Compared to v0.4.0, UtilsRL v0.5.0 provides more easy-to-use and powerful tools:
New Features
1. `UtilsRL.net`: Besides the normal MLP/CNN/RNN modules, UtilsRL also provides:
+ `EnsembleLinear`&`EnsembleMLP` for **network ensemble** and **efficient inference**
+ `NoisyLinear` for **efficient exploration**
+ `Attention` for self-attention network design
2. `UtilsRL.rl.buffer`: We **refactored the buffers**, and provided a **highly efficient (5x) Prioritized Experience Replay (PER)** implemented by c++ and pybind11.
3. `UtilsRL.rl.actor`&`UtilsRL.rl.critic`: We now allow users to **customize the output layers** in actors and critics.
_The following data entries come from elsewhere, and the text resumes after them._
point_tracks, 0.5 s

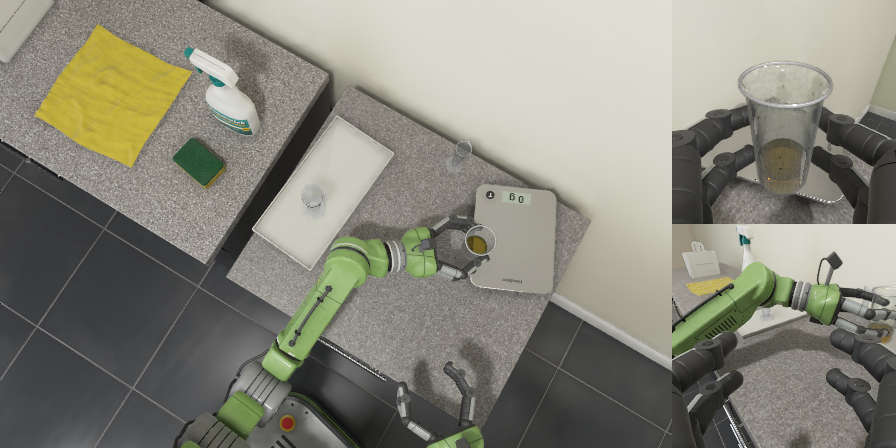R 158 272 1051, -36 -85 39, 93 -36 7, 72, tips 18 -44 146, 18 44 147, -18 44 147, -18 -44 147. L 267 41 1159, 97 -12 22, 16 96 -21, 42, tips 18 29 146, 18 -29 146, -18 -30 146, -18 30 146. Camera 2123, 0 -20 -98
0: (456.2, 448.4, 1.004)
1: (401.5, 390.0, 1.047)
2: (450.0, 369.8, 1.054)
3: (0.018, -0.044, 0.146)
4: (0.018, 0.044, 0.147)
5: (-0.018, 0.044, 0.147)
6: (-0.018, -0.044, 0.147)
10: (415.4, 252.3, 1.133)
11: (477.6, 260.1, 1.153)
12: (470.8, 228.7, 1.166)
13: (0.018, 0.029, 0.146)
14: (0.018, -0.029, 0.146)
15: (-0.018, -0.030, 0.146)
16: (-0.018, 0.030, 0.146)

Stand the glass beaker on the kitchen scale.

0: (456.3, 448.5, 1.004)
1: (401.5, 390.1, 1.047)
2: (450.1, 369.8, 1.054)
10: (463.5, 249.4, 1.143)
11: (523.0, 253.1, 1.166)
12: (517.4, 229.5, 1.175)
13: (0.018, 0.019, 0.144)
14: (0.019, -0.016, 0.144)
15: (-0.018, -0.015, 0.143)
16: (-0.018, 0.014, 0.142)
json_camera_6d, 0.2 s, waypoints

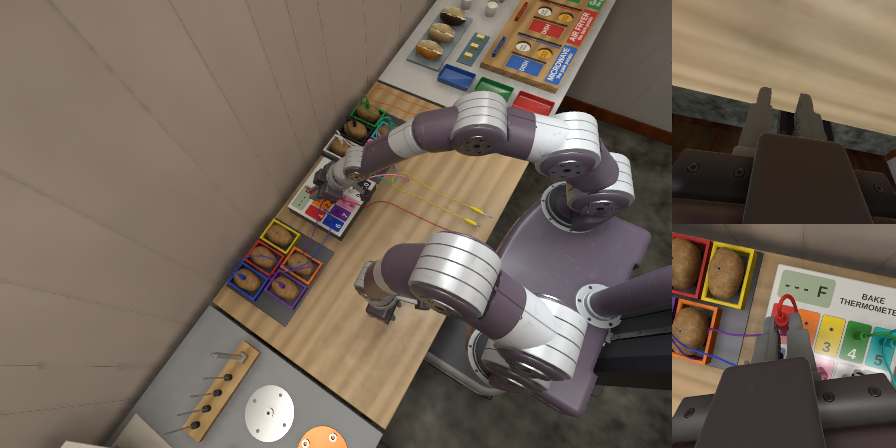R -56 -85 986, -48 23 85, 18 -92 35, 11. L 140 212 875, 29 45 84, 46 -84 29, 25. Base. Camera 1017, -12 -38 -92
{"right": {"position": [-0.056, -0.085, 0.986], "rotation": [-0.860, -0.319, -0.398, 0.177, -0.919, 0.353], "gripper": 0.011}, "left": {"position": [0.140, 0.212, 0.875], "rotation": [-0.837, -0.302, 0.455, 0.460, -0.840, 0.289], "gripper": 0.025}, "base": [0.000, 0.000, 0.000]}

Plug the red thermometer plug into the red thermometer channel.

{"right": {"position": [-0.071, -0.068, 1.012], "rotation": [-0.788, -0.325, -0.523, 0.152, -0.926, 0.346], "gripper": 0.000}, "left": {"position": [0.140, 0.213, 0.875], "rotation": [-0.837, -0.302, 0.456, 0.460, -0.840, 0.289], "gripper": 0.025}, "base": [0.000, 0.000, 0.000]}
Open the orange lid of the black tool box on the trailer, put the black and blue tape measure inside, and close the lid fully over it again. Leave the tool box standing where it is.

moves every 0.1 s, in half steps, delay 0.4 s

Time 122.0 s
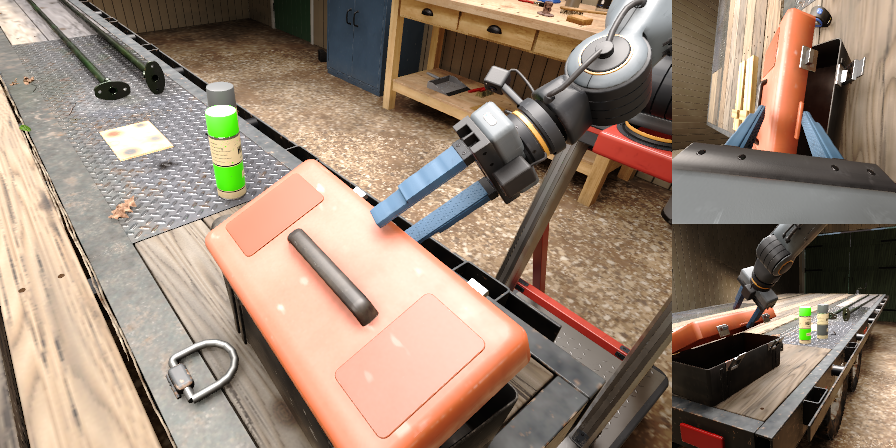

This is extremely useful to fulfill various modifications to network structures, for example, ensemble/adding layer normalization/adding dropout and etc.
4. `UtilsRL.logger`: We now support file logger, tensorboard logger and **WandB loggers**, and users can use `CompositeLogger` to freely combine different loggers.
New Examples
We add two examples to illustrate the pipeline of integrating UtilsRL (see `examples/`):
+ PPO algorithm, MuJoCo (continuous observation space, continuous control)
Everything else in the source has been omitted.